One thing to remember is when line-ending normalization is done on a file, Git
always normalize line-ending to `LF` when writing to the index.

There are sources that seems to indicate that Git won't do line-ending
normalization when a file contains mixed line-endings. I think this logic
might be in text / binary detection heuristic but couldn't find it yet.

Sources:
- https://git-scm.com/docs/git-config#git-config-coreeol
- https://git-scm.com/docs/git-config#git-config-coreautocrlf
- https://git-scm.com/docs/gitattributes#_checking_out_and_checking_in
- https://adaptivepatchwork.com/2012/03/01/mind-the-end-of-your-line/
"""

from dulwich.objects import Blob
from dulwich.patch import is_binary

CRLF = b"\r\n"
LF = b"\n"


def convert_crlf_to_lf(text_hunk):
    """Convert CRLF in text hunk into LF

    :param text_hunk: A bytes string representing a text hunk
    :return: The text hunk with the same type, with CRLF replaced into LF
    """
    return text_hunk.replace(CRLF, LF)


def convert_lf_to_crlf(text_hunk):
    """Convert LF in text hunk into CRLF

    :param text_hunk: A bytes string representing a text hunk
    :return: The text hunk with the same type, with LF replaced into CRLF
    """
    # TODO find a more efficient way of doing it
    intermediary = text_hunk.replace(CRLF, LF)
    return intermediary.replace(LF, CRLF)


def get_checkout_filter(core_eol, core_autocrlf, git_attributes):
    """ Returns the correct checkout filter based on the passed arguments
    """
    # TODO this function should process the git_attributes for the path and if
    # the text attribute is not defined, fallback on the
    # get_checkout_filter_autocrlf function with the autocrlf value
    return get_checkout_filter_autocrlf(core_autocrlf)


def get_checkin_filter(core_eol, core_autocrlf, git_attributes):
    """ Returns the correct checkin filter based on the passed arguments
    """
    # TODO this function should process the git_attributes for the path and if
    # the text attribute is not defined, fallback on the
    # get_checkin_filter_autocrlf function with the autocrlf value
    return get_checkin_filter_autocrlf(core_autocrlf)

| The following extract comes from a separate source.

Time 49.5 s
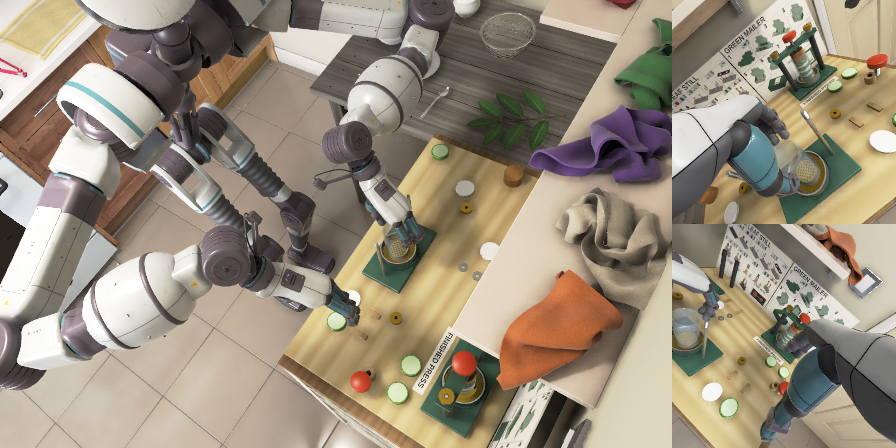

def get_checkout_filter_autocrlf(core_autocrlf):
    """ Returns the correct checkout filter base on autocrlf value

    :param core_autocrlf: The bytes configuration value of core.autocrlf.
        Valid values are: b'true', b'false' or b'input'.
    :return: Either None if no filter has to be applied or a function
        accepting a single argument, a binary text hunk
    """

    if core_autocrlf == b"true":
        return convert_lf_to_crlf

    return None


def get_checkin_filter_autocrlf(core_autocrlf):
    """ Returns the correct checkin filter base on autocrlf value

    :param core_autocrlf: The bytes configuration value of core.autocrlf.
        Valid values are: b'true', b'false' or b'input'.
    :return: Either None if no filter has to be applied or a function
        accepting a single argument, a binary text hunk
    """

    if core_autocrlf == b"true" or core_autocrlf == b"input":
        return convert_crlf_to_lf

    # Checking filter should never be `convert_lf_to_crlf`
    return None


class BlobNormalizer(object):
    """ An object to store computation result of which filter to apply based
    on configuration, gitattributes, path and operation (checkin or checkout)
    """

    def __init__(self, config_stack, gitattributes):
        self.config_stack = config_stack
        self.gitattributes = gitattributes

        # Compute which filters we needs based on parameters
        try:
            core_eol = config_stack.get("core", "eol")
        except KeyError:
            core_eol = "native"

        try:
            core_autocrlf = config_stack.get("core", "autocrlf").lower()
        except KeyError:
            core_autocrlf = False

        self.fallback_read_filter = get_checkout_filter(
            core_eol, core_autocrlf, self.gitattributes
        )
        self.fallback_write_filter = get_checkin_filter(
            core_eol, core_autocrlf, self.gitattributes
        )

    def checkin_normalize(self, blob, tree_path):
        """ Normalize a blob during a checkin operation
        """
        if self.fallback_write_filter is not None:
            return normalize_blob(
                blob, self.fallback_write_filter, binary_detection=True
            )

        return blob

    def checkout_normalize(self, blob, tree_path):
        """ Normalize a blob during a checkout operation
        """
        if self.fallback_read_filter is not None:
            return normalize_blob(
                blob, self.fallback_read_filter, binary_detection=True
            )

        return blob


def normalize_blob(blob, conversion, binary_detection):
    """ Takes a blob as input returns either the original blob if
    binary_detection is True and the blob content looks like binary, else
    return a new blob with converted data
    """
    # Read the original blob
    data = blob.data

    # If we need to detect if a file is binary and the file is detected as
    # binary, do not apply the conversion function and return the original
    # chunked text
    if binary_detection is True:
        if is_binary(data):
            return blob

    # Now apply the conversion
    converted_data = conversion(data)

    new_blob = Blob()
    new_blob.data = converted_data

    return new_blob